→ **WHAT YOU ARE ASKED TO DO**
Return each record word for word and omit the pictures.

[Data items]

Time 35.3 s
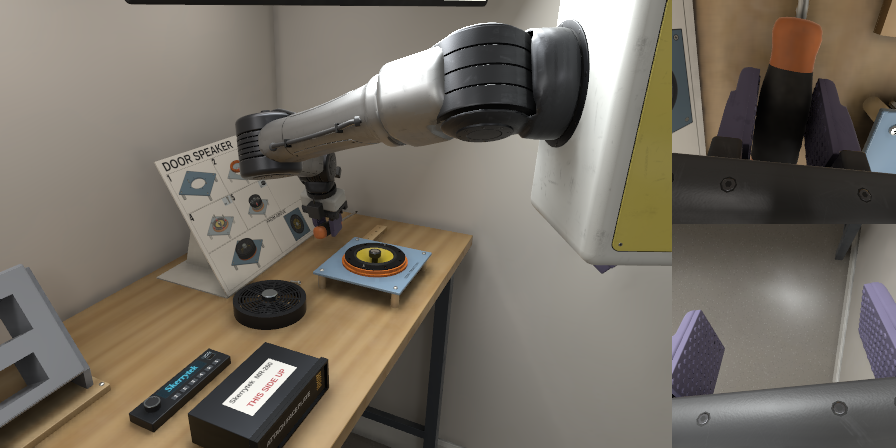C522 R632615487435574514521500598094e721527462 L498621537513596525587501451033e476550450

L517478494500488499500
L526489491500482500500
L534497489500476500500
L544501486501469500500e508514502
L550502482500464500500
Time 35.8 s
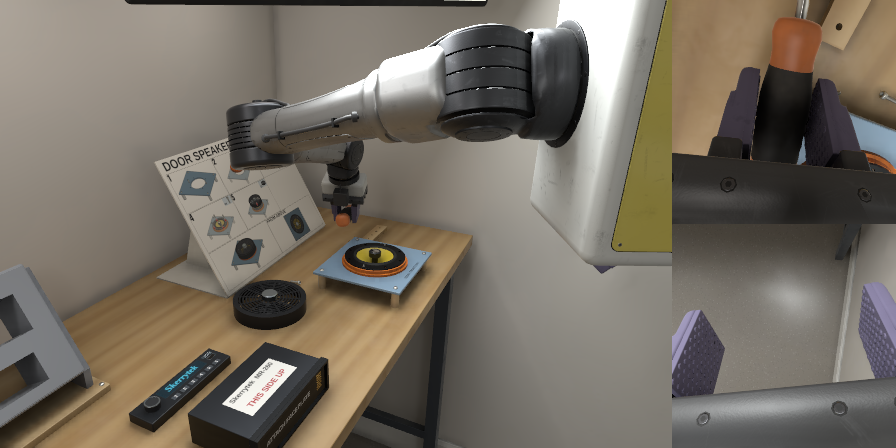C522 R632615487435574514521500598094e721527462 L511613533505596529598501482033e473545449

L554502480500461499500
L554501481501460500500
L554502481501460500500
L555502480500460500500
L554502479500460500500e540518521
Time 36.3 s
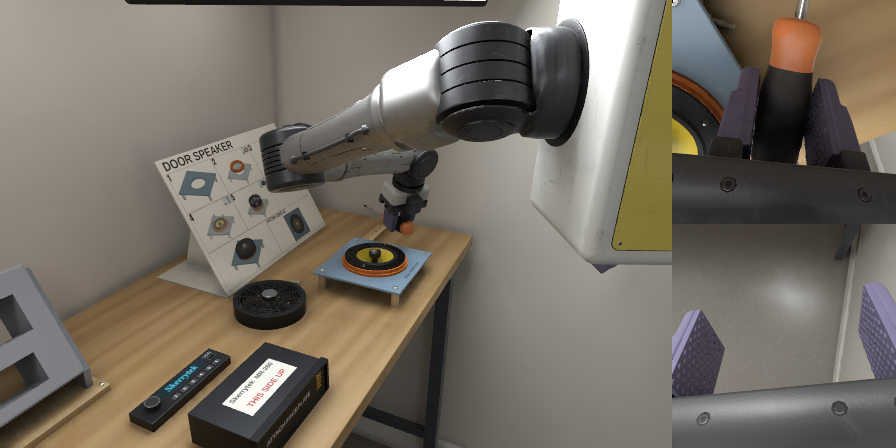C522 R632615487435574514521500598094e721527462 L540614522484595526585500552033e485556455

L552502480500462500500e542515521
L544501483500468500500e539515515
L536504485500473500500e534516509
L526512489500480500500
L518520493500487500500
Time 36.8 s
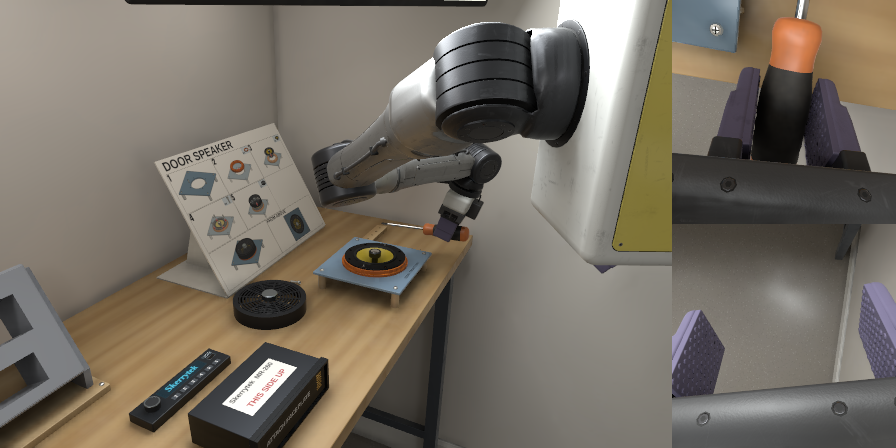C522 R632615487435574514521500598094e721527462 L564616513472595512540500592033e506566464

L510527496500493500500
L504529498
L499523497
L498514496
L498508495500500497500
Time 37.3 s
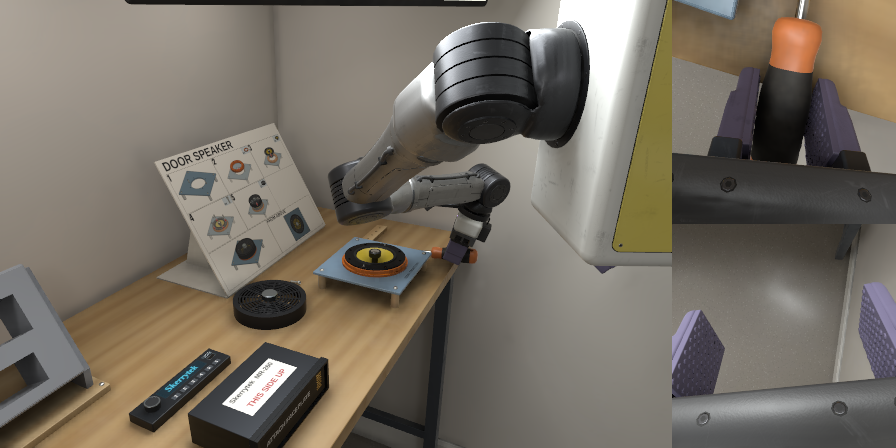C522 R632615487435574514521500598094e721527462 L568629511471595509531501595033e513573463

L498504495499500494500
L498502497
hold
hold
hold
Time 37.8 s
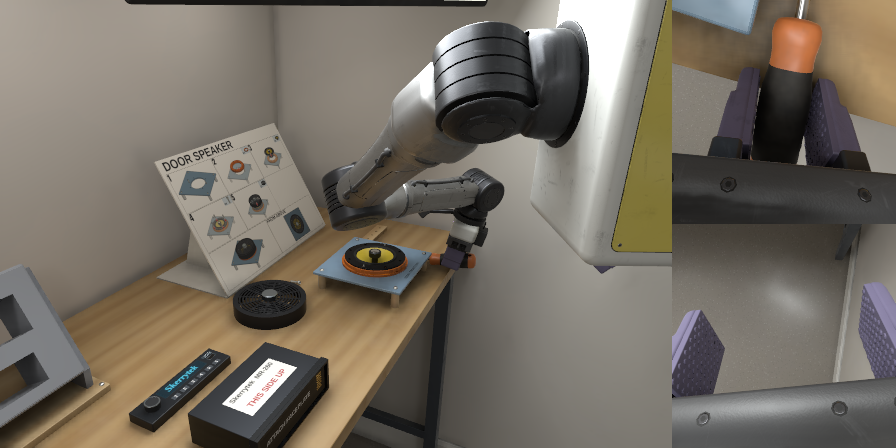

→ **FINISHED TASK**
Time 35.3 s
C522 R632615487435574514521500598094e721527462 L498621537513596525587501451033e476550450

L517478494500488499500
L526489491500482500500
L534497489500476500500
L544501486501469500500e508514502
L550502482500464500500
Time 35.8 s
C522 R632615487435574514521500598094e721527462 L511613533505596529598501482033e473545449

L554502480500461499500
L554501481501460500500
L554502481501460500500
L555502480500460500500
L554502479500460500500e540518521
Time 36.3 s
C522 R632615487435574514521500598094e721527462 L540614522484595526585500552033e485556455

L552502480500462500500e542515521
L544501483500468500500e539515515
L536504485500473500500e534516509
L526512489500480500500
L518520493500487500500
Time 36.8 s
C522 R632615487435574514521500598094e721527462 L564616513472595512540500592033e506566464

L510527496500493500500
L504529498
L499523497
L498514496
L498508495500500497500
Time 37.3 s
C522 R632615487435574514521500598094e721527462 L568629511471595509531501595033e513573463

L498504495499500494500
L498502497
hold
hold
hold
Time 37.8 s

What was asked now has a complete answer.